This product is an open source project developed by Ohio Supercomputer Center.

Watch this virtual workshop to learn more about Open OnDemand at CCR:

Login to CCR's OnDemand

VPN Required

Access to OnDemand is restricted to UB and Roswell Park networks (either on campus or connected to their VPN services).

Login to OnDemand with your CCR account. Refer to CCR's account creation instructions if you don't already have an account.

First Login - Additional Steps

On first login your home directory will need to be created. Follow the instructions provided after login to initiate the creation of your home directory and SSH key pair for use on the cluster within the OnDemand terminal app. If, after completing the steps, the OnDemand dashboard does not reload, log out and back in again.

OnDemand Features

Watch his video for a walk through demonstration of using CCR's Open OnDemand portal:

Dashboard

Once you have logged into OnDemand you will be redirected to the dashboard. On the dashboard, CCR displays important messages in the announcement bar at the top, our message of the day (MOTD), recently used apps, and pinned apps (popular applications organized into sections). On the right side of the dashboard you will see any currently active Interactive Sessions. Along the top are tabs for the different features offered in OnDemand.

Recently Used Apps

The Recently Used Apps section on the OnDemand dashboard is a new feature of OnDemand 3.0. This will list the last 3 applications you launched in OnDemand. When you click on one, it immediately launches a new session with the same options you last selected. This saves you time from having to select all the options repeatedly. This is a one-click easy button for re-launching desktops or interactive apps.

Quick Launch App

The Quick Launch General-Compute and Debug Desktop apps provide a one click easy button for launching a desktop session on the either the debug or general-compute partition of the UB-HPC cluster. Your job will be allocated 1 CPU, 2.8GB of RAM, and 24 hours of walltime on the general-compute partition or 1 hour for the debug partition. You can't change any of the options for these quick launch apps. If you require different settings, use the UB-HPC & Faculty Cluster Desktop app which provides many options.

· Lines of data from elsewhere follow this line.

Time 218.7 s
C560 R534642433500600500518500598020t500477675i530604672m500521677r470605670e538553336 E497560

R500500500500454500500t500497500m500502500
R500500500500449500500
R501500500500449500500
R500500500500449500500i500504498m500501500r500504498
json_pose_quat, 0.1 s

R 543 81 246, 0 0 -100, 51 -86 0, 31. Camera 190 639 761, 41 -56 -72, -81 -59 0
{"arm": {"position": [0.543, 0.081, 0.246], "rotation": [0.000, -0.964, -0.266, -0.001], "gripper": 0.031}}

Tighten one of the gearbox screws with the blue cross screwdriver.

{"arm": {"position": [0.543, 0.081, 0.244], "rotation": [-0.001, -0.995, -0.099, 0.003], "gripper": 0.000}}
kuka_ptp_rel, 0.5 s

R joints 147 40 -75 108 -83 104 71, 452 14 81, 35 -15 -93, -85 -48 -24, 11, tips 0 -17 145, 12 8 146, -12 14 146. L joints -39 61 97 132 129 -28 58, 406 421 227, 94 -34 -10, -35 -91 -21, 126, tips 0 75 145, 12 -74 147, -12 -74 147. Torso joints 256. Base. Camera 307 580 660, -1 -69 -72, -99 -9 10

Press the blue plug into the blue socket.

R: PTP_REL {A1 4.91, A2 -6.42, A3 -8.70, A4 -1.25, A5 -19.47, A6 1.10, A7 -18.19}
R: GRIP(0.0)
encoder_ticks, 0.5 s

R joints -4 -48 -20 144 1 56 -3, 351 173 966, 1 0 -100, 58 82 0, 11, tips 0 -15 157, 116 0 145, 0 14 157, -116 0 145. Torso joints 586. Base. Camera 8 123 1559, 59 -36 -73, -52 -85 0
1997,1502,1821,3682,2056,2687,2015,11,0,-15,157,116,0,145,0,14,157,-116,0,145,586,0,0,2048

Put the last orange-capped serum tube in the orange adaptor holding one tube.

Clusters (terminal window)

This provides command line access to cluster login nodes. CCR's OnDemand portal displays links for the UB-HPC and faculty clusters but these both point to the same login pool: login.ccr.buffalo.edu which will login you in to one of several login servers. Here you can run Linux commands as you would if you were to SSH into a login node. These login servers provide access to the shared storage and the Slurm scheduler to submit jobs to any of the clusters.

Note

The default Slurm cluster on these login nodes is ub-hpc cluster so faculty cluster users will need to specify the option "-M faculty" with all Slurm commands.

Files App

The Files App in OnDemand allows users to easily transfer files to or from their local computers, view and edit files on the CCR systems, and other basic file management tasks. Here users can access files in their home directory, as well as any project or global scratch directories they may have access to.

Warning

Do NOT transfer large files or large amounts of files using this app. File transfer is limited to the amount of memory on the OnDemand server, the number of users currently using it, and browser limitations. Please use the integrated Globus service for large file transfers.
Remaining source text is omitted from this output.